Heart attack patients with a history of coronary bypass surgery were older, with an average age of 66, than those with prior angioplasty, average age 60, or without any previous interventions, average age 59; and were more likely to have other medical conditions, including high blood pressure, high cholesterol and diabetes.

Results showed that 76% of patients with prior revascularization via open heart surgery were treated within the recommended 90-minute timeframe compared with 88.5% of patients with prior angioplasty and 88% of patients with no previous interventions.

Overall, a little more than 88% of patients in the prior surgery group had successful procedures compared with about 93% of patients who had a prior angioplasty and 94% of patients with no prior interventions. After adjusting for clinical and procedural differences, the study found no significant differences in in-hospital death, major adverse events, and major bleeding among the three groups.     

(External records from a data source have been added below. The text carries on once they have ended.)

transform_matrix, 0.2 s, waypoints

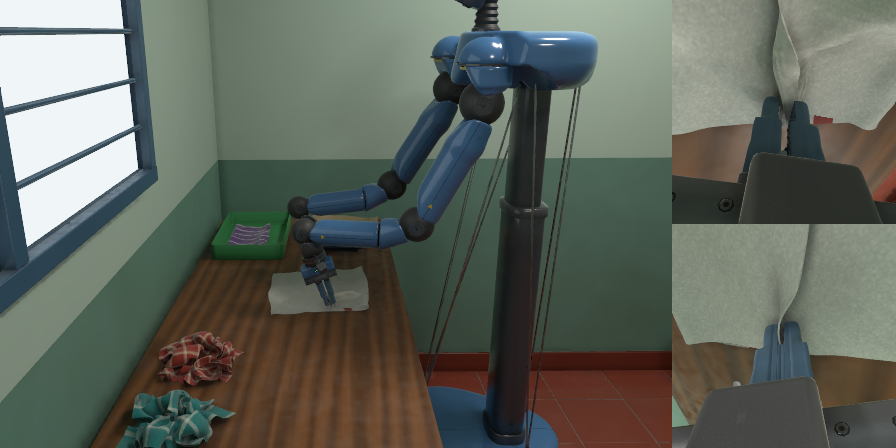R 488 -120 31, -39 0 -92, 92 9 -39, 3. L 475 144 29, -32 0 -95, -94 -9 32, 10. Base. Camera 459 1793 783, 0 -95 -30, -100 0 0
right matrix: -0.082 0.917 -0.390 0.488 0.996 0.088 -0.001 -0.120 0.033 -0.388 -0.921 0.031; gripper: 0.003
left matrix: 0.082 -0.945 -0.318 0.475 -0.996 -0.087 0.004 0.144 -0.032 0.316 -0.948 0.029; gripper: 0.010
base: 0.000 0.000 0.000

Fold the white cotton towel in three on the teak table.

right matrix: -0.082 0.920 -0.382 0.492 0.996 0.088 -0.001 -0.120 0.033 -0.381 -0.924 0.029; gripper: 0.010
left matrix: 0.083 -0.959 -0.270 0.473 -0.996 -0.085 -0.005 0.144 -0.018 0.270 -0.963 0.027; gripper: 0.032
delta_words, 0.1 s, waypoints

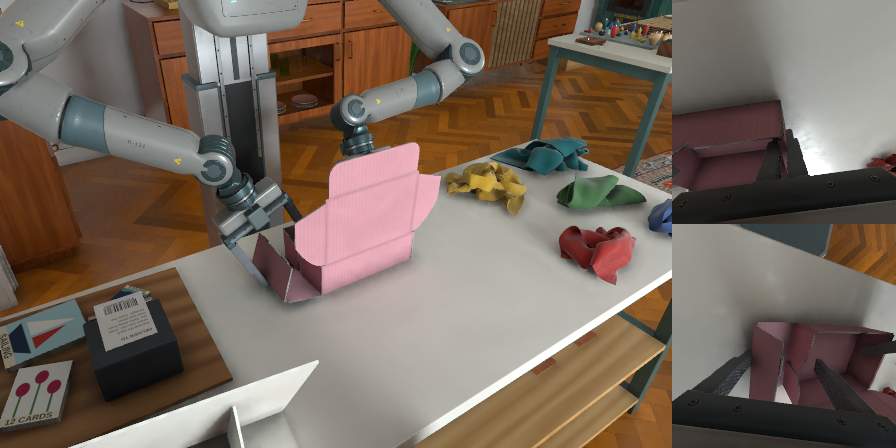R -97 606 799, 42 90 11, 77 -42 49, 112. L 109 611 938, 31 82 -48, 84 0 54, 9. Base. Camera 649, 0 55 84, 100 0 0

Luis Gruberg, MD, FACC, the study’s lead author and professor of medicine at Stony Brook University in New York, noted that patients with a history of prior coronary artery bypass surgery have more complex anatomies and other medical conditions, making it harder for them to be treated promptly. “Nonetheless, every effort should be made to improve timeliness in patients with a history of previous coronary artery bypass surgery,” Gruberg said.
Read the full article in the JACC: Cardiovascular Interventions.

Questions for You to Consider

  • What is angioplasty?
  • Angioplasty (also called percutaneous coronary intervention) is often recommended for patients diagnosed with diseased arteries of the heart (coronary arteries) or for patients suffering a heart attack. Angioplasty includes a variety of procedures developed to compress fat and cholesterol build-up in the arteries, known as plaque deposits, to help increase the size of narrowed or blocked arteries and improve blood and oxygen flow to the heart.
  • Why is angioplasty done?
  • Angioplasty is used to open narrowed or closed arteries that lead to the heart. Angioplasty is most commonly used to treat heart attack or to help prevent a heart attack in patients with plaque build-up.
  • What is coronary artery bypass grafting?
  • Coronary artery bypass grafting (CABG) is a surgical procedure used to treat coronary artery disease, or the build-up of plaque in the heart’s arteries. During CABG, a healthy artery or vein is connected to a blocked artery in the heart to divert blood and improve blood flow.
  • Who needs coronary artery bypass grafting?
  • Coronary artery bypass grafting (CABG) is used to treat people with severe coronary artery disease. CABG is often recommended when other treatments like lifestyle changes and medications don’t work. CABG may also be recommended if there is significant blockage of the arteries that requires immediate treatment. Doctors can determine whether a patient with coronary artery disease is a candidate for CABG based on a physical exam and other tests.